Captain America: The Winter Soldier is filled — and I mean jam-packed — with genre-bending, action-heavy, sportily tense and relentlessly sinuous, sky-high-concept and maniacally bonkers stuff. Polygonal mayhem that aims, and impressively so, to top the Marvel lot in ideas, deconstructing every thriller staple from government corruption to talking computers to odd couple agents gone rogue. But oddly enough, the moment in the Cap sequel that I find most arresting several weeks after seeing the film is our peaceful reunion with Steve Rogers, trotting merrily around the Washington Monument as the sun rises on our nation's capital.
The scene is shot from far overhead, a low pulse/high spirits Chris Evans reduced to a shapeless blur as he repeatedly (but politely!) laps fellow jogger and veteran Sam Wilson (Anthony Mackie)... and yet it might be the closest we feel to Cap throughout the movie.
The Winter Soldier has a lot to worry about in the delivery of its content. Managing a plot as ambitious and multifaceted as its own, with themes as grand as the scope of the American mentality — as represented by Steve Rogers, raised in the good old days of gee-golly-jingoism — it doesn't always have the faculties to devote to humanizing its central troupe. Cap isn't left hollow, but his battles with the dark cloud of contemporary skepticism play more like an intriguing Socratic discussion than an emotional arc.

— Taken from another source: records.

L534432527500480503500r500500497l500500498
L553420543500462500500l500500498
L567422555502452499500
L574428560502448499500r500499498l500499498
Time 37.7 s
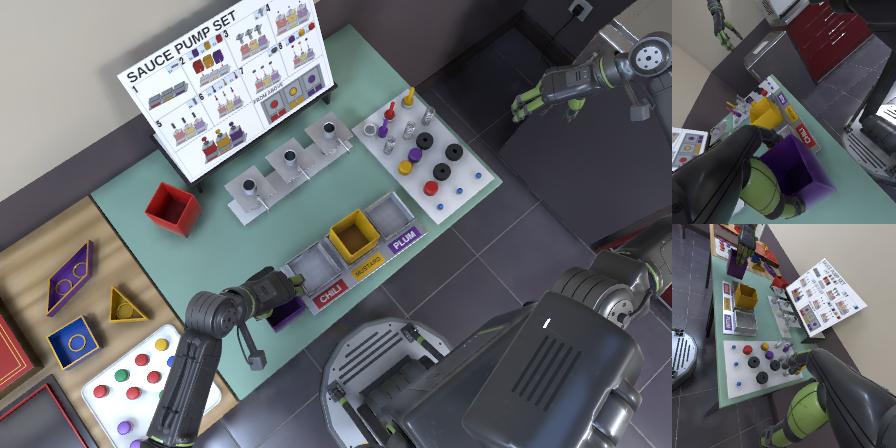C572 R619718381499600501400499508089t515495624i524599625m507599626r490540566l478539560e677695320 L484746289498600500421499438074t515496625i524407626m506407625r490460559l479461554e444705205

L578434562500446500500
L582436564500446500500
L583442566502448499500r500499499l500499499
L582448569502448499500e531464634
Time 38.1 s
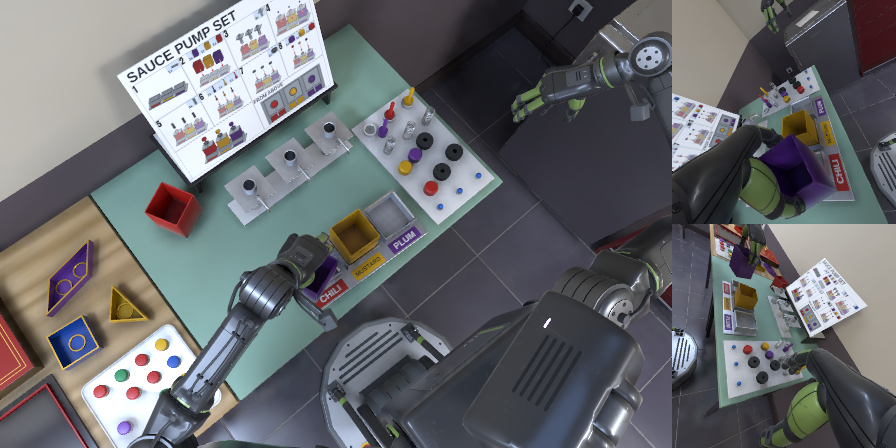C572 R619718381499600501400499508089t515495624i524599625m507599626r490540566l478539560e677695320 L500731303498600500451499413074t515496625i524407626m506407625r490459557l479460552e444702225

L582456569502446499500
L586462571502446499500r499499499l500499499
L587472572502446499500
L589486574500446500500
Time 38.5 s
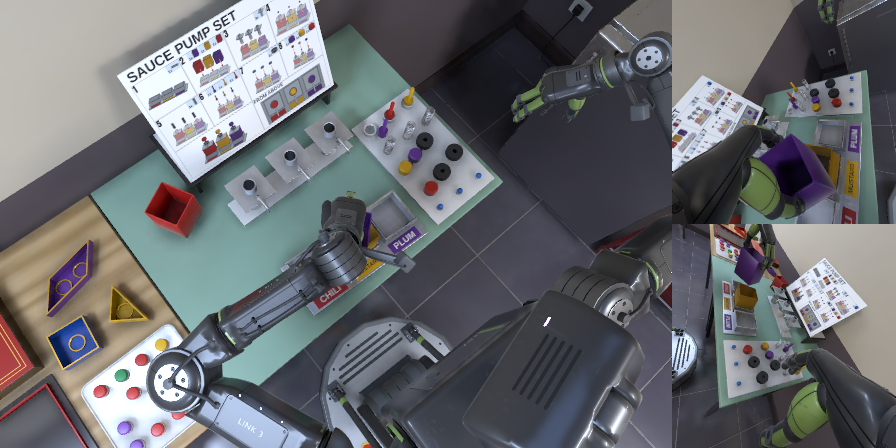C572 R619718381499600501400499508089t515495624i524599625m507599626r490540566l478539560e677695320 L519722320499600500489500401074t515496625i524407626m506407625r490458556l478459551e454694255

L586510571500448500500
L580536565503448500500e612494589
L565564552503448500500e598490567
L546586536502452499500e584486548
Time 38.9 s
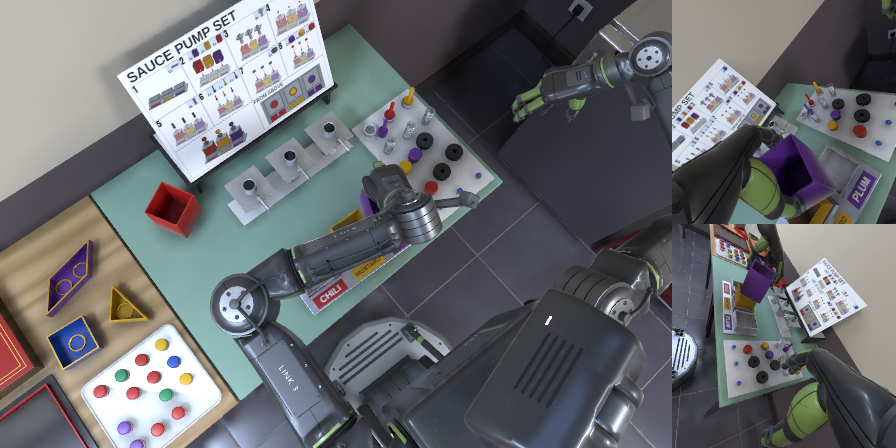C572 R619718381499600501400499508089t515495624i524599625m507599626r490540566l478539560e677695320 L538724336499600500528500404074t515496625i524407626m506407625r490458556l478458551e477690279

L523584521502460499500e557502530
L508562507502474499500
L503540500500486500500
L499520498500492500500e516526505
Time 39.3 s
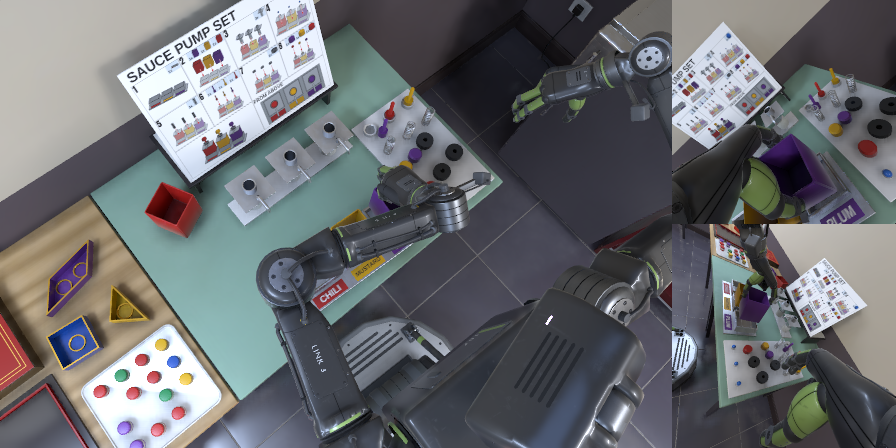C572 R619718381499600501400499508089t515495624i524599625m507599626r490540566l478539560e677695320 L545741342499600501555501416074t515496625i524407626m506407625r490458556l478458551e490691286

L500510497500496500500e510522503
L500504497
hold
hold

Scarlett Johansson's Black Widow, a character who ran circles around her Avengers co-players in flavor, feels a bit shortchanged in that department here (in her closest thing to a starring role yet, no less).
Mackie's Falcon, a regular joe who is roped into the calamity thanks largely to his willingness to chat with a fellow runner — a rare skill, honestly — is less of a problem. He doesn't have much to do, but he does it all well enough. Dynamic though he may be, Mackie keeps things bridled as Cap's ad-hoc sidekick, playing up the along-for-the-ride shtick rather than going full (or even half) superhero. We might want more from him, knowing just how fun he can be, but it's a sating dose. The real hunger is for more in the way of Black Widow, Cap, and — perhaps most of all — the titular villain.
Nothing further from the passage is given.